The point is that one uniform graph language captures every standard layer type, so the same GNN can ingest MLPs, CNNs, ResNets, and Transformers with no architecture-specific code in the downstream learner.

Equivariance: the formal property and its operational meaning

It is worth pinning down exactly what is being preserved.

For a function $f$ on graphs and a permutation $\pi$ of node labels:

  • $f$ is invariant if $f(\pi \cdot G) = f(G)$. Use this for graph-level outputs (one prediction per network).
  • $f$ is equivariant if $f(\pi \cdot G) = \pi \cdot f(G)$. Use this for node-level outputs (one prediction per neuron).

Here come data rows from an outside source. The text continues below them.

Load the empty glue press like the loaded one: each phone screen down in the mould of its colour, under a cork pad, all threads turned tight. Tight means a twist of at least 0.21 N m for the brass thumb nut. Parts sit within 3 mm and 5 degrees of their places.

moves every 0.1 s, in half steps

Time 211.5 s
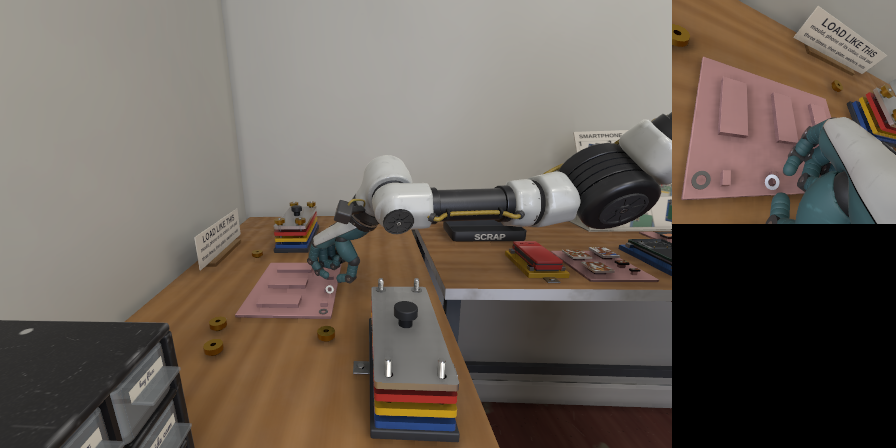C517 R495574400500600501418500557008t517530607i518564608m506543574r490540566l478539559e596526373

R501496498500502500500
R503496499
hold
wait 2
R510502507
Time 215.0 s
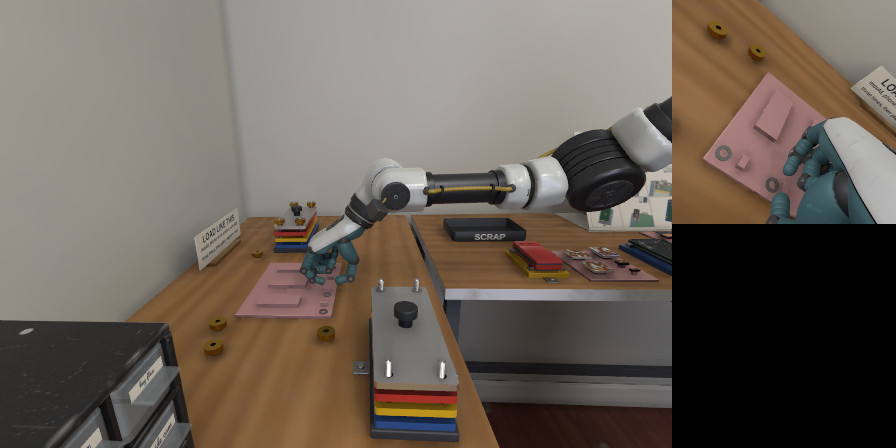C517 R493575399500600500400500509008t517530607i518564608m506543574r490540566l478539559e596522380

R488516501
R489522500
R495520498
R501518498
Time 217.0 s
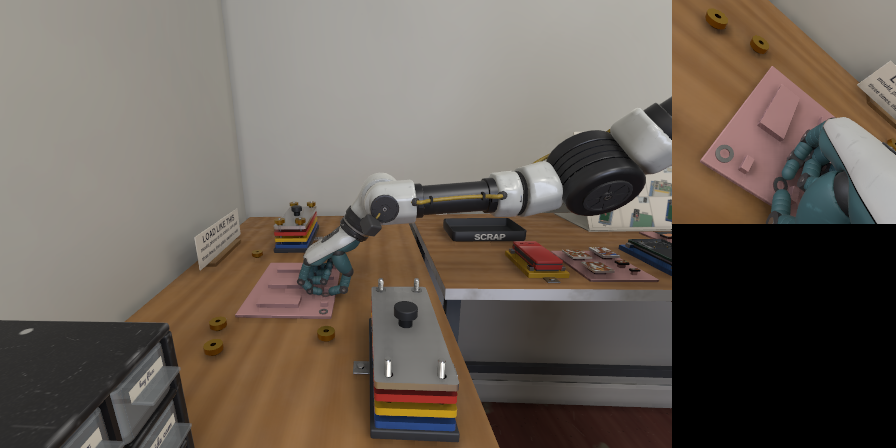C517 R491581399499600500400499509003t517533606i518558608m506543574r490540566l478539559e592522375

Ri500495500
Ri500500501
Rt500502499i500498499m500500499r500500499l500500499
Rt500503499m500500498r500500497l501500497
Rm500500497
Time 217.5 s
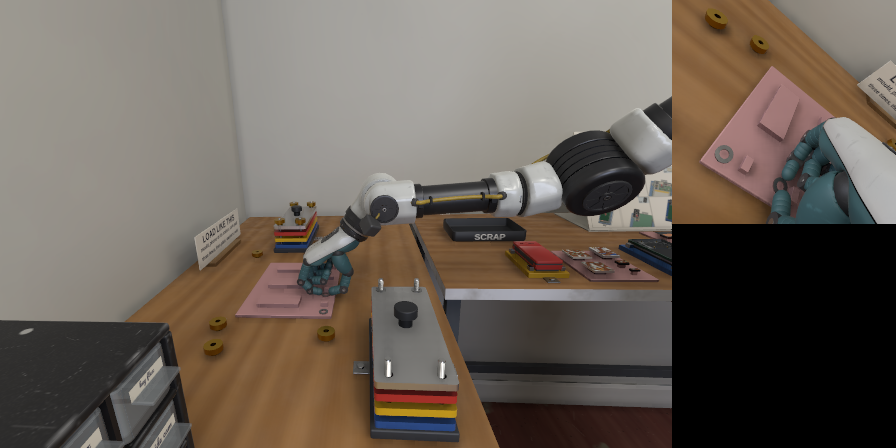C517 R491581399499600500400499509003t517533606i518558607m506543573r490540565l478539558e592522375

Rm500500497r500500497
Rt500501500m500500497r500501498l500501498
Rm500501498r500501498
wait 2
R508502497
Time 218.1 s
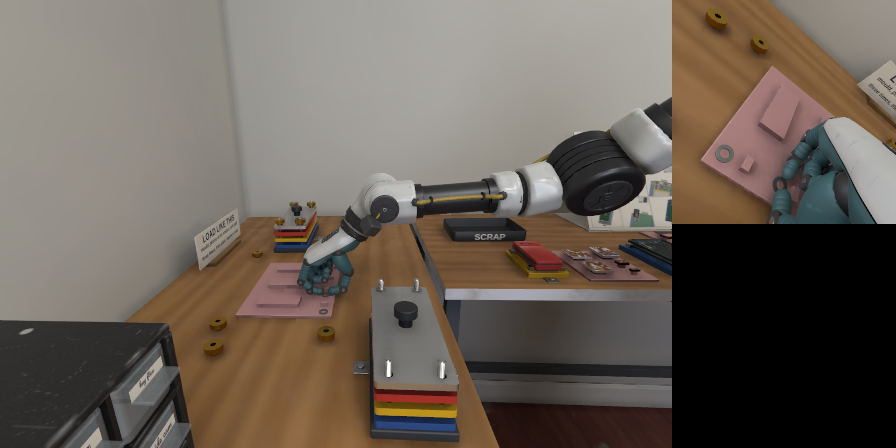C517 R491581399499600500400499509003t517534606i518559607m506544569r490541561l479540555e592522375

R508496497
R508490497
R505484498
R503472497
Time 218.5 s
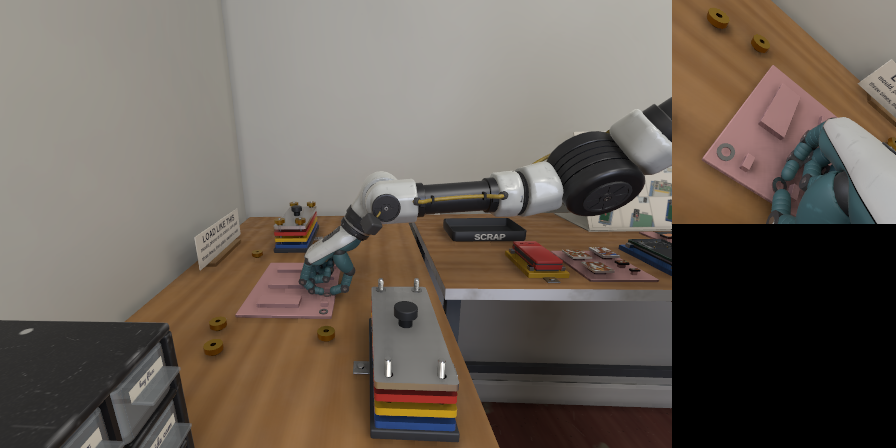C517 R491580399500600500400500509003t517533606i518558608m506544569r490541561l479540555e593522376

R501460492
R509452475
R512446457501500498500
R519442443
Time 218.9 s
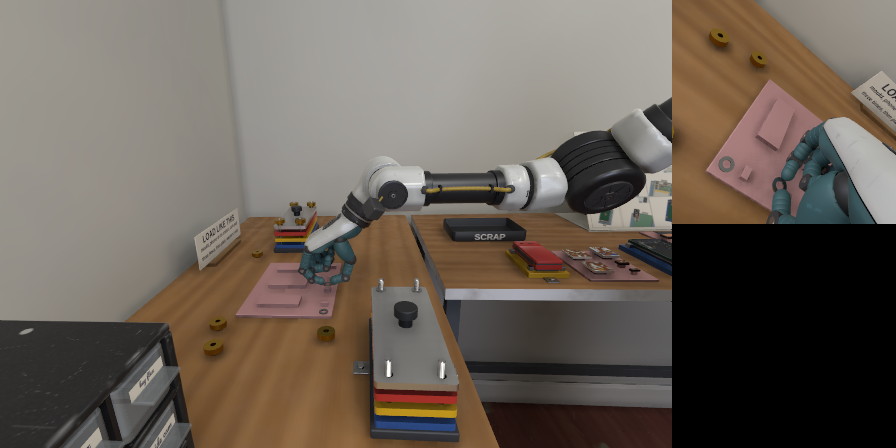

Standard message-passing GNNs are equivariant by construction: the update at node $v$,

$$ h_v^{(\ell+1)} \;=\; \mathrm{UPDATE}\!\left(\,h_v^{(\ell)},\;\bigoplus_{u \in \mathcal{N}(v)} \mathrm{MSG}(h_u^{(\ell)}, e_{uv})\,\right), $$

is identical for every node and uses a permutation-invariant aggregator $\bigoplus$ (sum / mean / max / attention). Relabelling the nodes therefore commutes with the GNN: permuted input graph $\Rightarrow$ permuted node embeddings, same edge structure $\Rightarrow$ same scalar functions of those embeddings.

Invariance vs equivariance: same symmetry, different output

Figure 4 makes the distinction operational. On the left, a graph-level pooling (sum, mean, attention) crushes the node-embedding matrix into a single vector $z_G$ that is the same whether you permuted the nodes or not – this is what you want for “predict generalisation” or “classify task”. On the right, the per-node embedding matrix $Z(G)$ permutes along with the input – this is what you need for “align neurons across two networks”, which underlies model merging and architecture editing.

The slogan: equivariance is the stronger property; invariance is what you usually report at the end. The cleanest pipeline therefore keeps message passing equivariant throughout, then applies a single invariant pool only when a graph-level prediction is required.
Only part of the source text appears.